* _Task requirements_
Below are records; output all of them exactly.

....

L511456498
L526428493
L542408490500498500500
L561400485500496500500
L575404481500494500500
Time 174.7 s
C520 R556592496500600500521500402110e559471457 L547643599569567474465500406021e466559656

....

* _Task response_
L511456498
L526428493
L542408490500498500500
L561400485500496500500
L575404481500494500500
Time 174.7 s
C520 R556592496500600500521500402110e559471457 L547643599569567474465500406021e466559656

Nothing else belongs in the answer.